Bitcoin options included free profits on December 17th. Source: Coinglass.com
At first glance, the $ 470 million call option (for sale) did not exceed 64,285 million sets (for sale) of 1.64 devices, but the 1.64 share was fraudulent, with a 14% decline in prices since November 30th. Most bets.

If the price of Bitcoin drops below $ 49,000 by 8:00 UTC on December 17, only 28 million worth of calling options will be available during the expiration date. In short, Bitcoin is not the right price to buy over $ 49,000 if traded at that price.

farms are enjoying Bitcoin on less than $ 57,000
Here are three possible issues of 755 million in Friday options. Inequality in every aspect is the advantage of theory. In other words, depending on the fall in prices, the number of calls (buy) and contract (sale) is activated:

Between 45,000 and $ 47,000: Call 110 vs. gallon 2,400. The maximum yielding option is 105 million.
Between $ 47,000 and $ 48,000: 280 calls vs. 1,900 gallons. The total assets valued for the bears reached $ 75 million.
Between $ 48,000 and $ 50,000: 1,190 calls vs. 1,130 gallons. Good results are matched between calls and options.
This raw information considers the call options used for risky gambling and maintains options specifically for the average business. However, this rather than simplicity ignores complex investment strategies.

For example, traders can sell stock options, getting bitcoin (BTC) effectively exposed above a certain price. But, unfortunately, there is no easy way to measure this effect.

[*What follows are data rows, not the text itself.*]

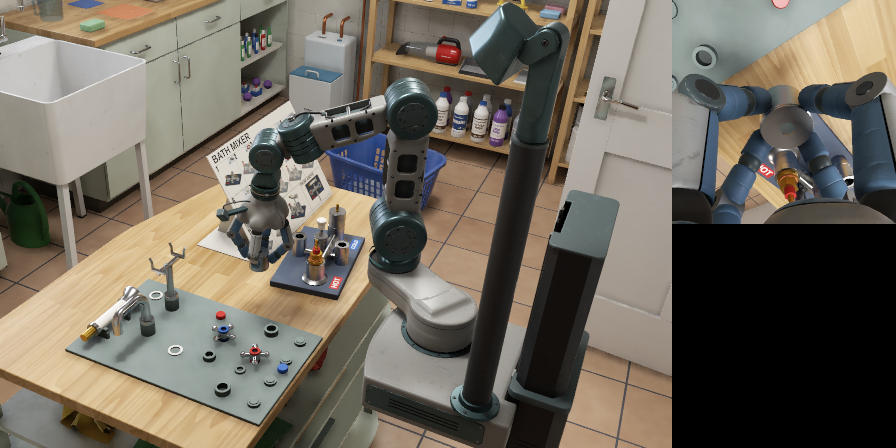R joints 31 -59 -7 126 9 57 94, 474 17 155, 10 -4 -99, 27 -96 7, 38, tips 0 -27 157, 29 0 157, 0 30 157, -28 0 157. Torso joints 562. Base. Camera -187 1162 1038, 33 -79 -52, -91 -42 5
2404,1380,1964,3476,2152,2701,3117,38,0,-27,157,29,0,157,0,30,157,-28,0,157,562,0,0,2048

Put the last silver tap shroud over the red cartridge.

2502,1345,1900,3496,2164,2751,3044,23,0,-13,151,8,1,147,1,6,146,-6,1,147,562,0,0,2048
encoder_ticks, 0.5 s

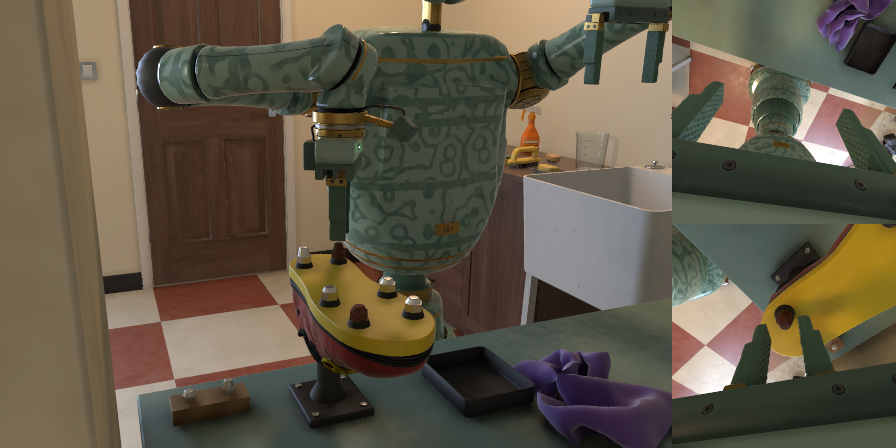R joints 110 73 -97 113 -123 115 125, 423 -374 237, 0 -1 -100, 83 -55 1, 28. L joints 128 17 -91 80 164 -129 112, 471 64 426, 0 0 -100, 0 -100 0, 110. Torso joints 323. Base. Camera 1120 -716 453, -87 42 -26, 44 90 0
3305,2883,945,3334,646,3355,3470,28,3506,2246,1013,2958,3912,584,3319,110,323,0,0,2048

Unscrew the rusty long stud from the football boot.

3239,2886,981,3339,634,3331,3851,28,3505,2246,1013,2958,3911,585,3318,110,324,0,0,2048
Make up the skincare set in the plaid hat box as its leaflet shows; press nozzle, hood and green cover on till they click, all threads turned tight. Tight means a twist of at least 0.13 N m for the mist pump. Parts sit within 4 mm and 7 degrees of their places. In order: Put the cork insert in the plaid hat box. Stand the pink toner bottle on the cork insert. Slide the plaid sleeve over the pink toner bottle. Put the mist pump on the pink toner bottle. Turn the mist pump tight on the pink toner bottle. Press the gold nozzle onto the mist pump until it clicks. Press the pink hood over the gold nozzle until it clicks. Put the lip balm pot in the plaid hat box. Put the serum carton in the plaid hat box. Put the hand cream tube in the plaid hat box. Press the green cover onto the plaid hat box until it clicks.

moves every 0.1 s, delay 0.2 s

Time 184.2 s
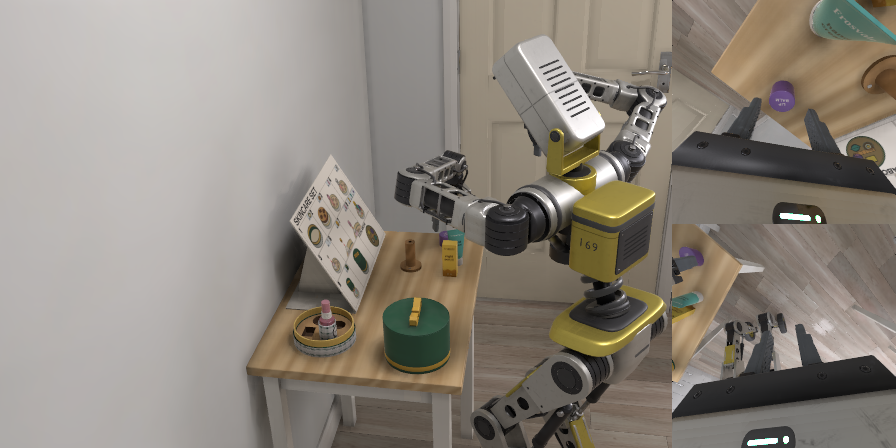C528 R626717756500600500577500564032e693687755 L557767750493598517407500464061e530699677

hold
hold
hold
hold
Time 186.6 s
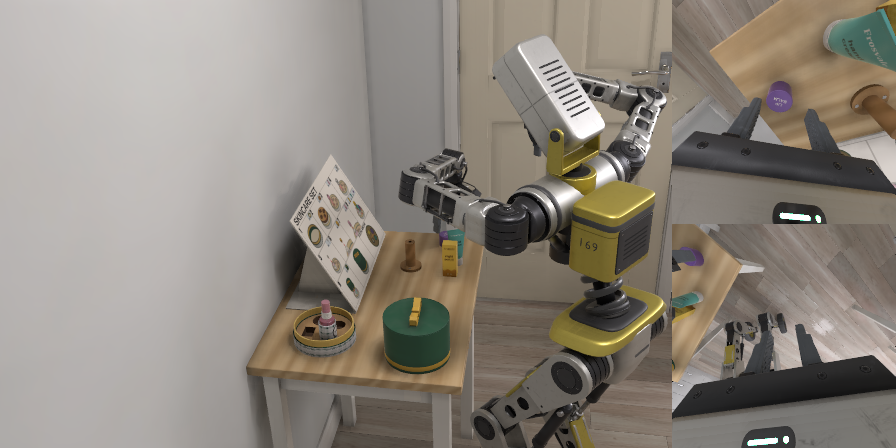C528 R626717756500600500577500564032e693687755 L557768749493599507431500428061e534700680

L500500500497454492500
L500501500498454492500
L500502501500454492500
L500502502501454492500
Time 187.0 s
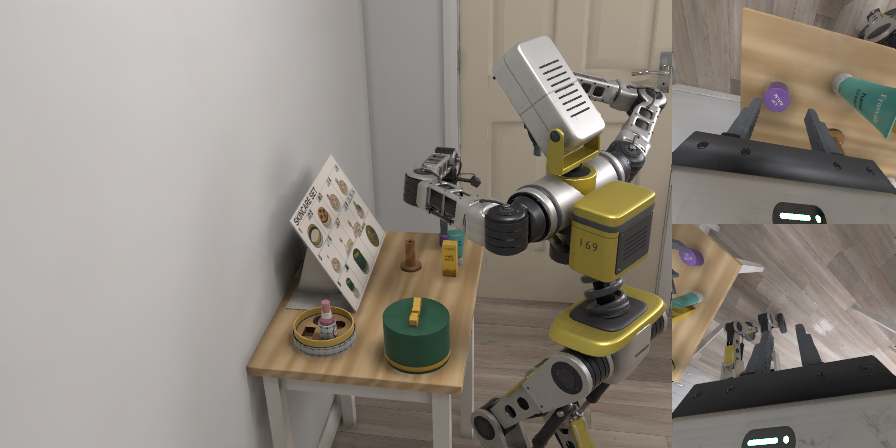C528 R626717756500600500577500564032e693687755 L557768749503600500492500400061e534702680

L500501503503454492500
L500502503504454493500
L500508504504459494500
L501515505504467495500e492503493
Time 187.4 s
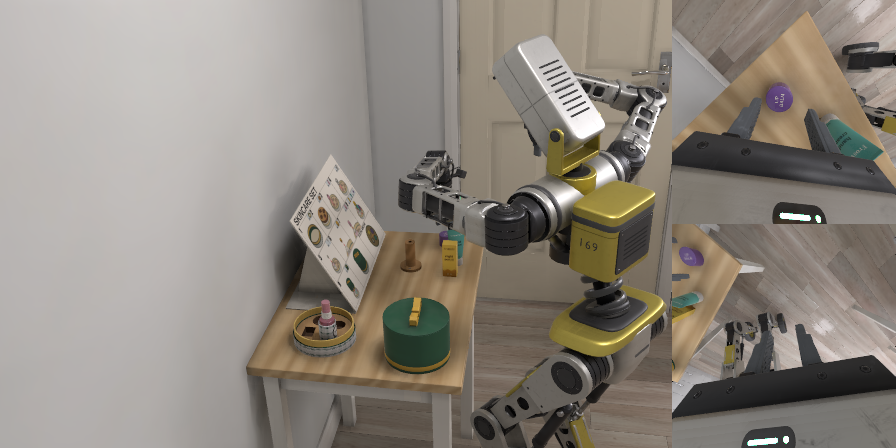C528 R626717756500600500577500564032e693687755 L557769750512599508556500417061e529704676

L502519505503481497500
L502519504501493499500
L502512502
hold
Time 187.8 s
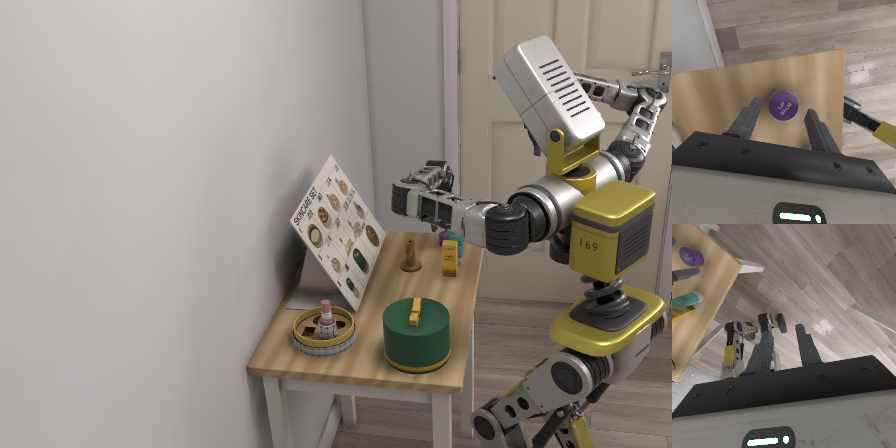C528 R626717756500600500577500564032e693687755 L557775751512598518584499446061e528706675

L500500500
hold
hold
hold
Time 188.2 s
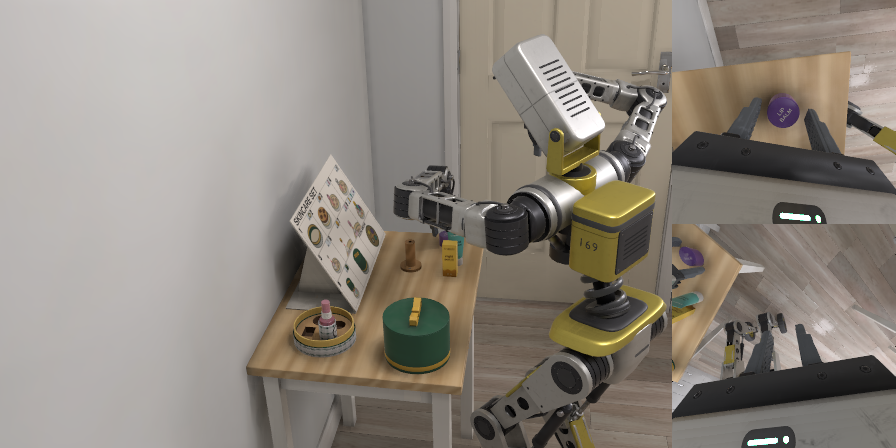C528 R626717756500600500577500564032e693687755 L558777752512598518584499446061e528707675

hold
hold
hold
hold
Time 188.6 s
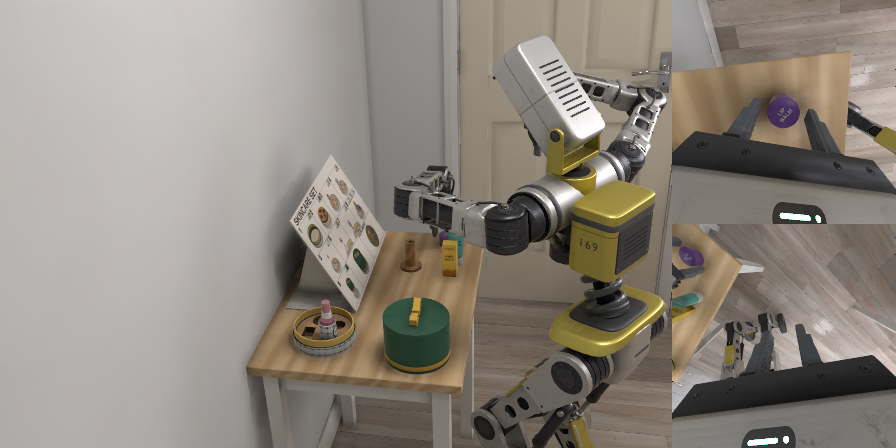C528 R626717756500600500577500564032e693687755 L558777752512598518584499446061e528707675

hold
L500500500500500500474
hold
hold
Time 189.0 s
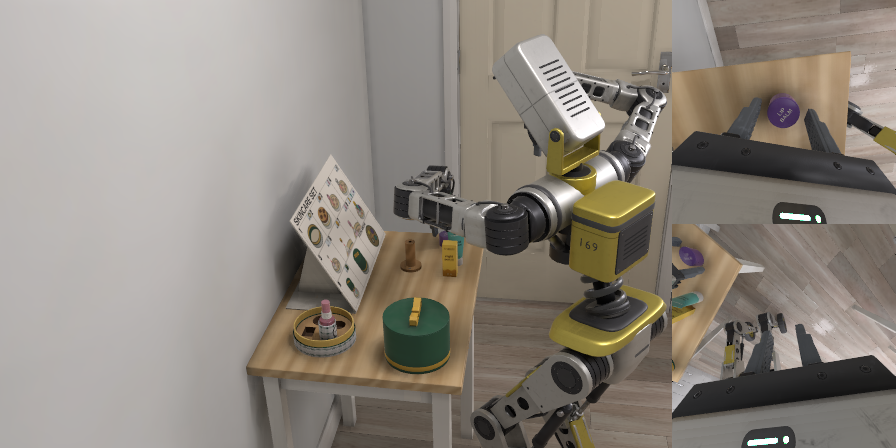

Bulls need $ 48,000 or more to balance their weight
The only way bulls will survive the December 17 disaster is to keep Bitcoin above $ 48,000. However, if the current short-term negative trend wins, the bear could easily push the current 4% price to 48,500 and the Bitcoin price could rise to $ 105 if it is less than $ 47,000.

Currently, market data is not good for published options (sales), thus providing more opportunities for negative pressure.

The opinions and opinions expressed herein are those of the author and do not necessarily reflect the views of the Cointelegraph. Malzelin K.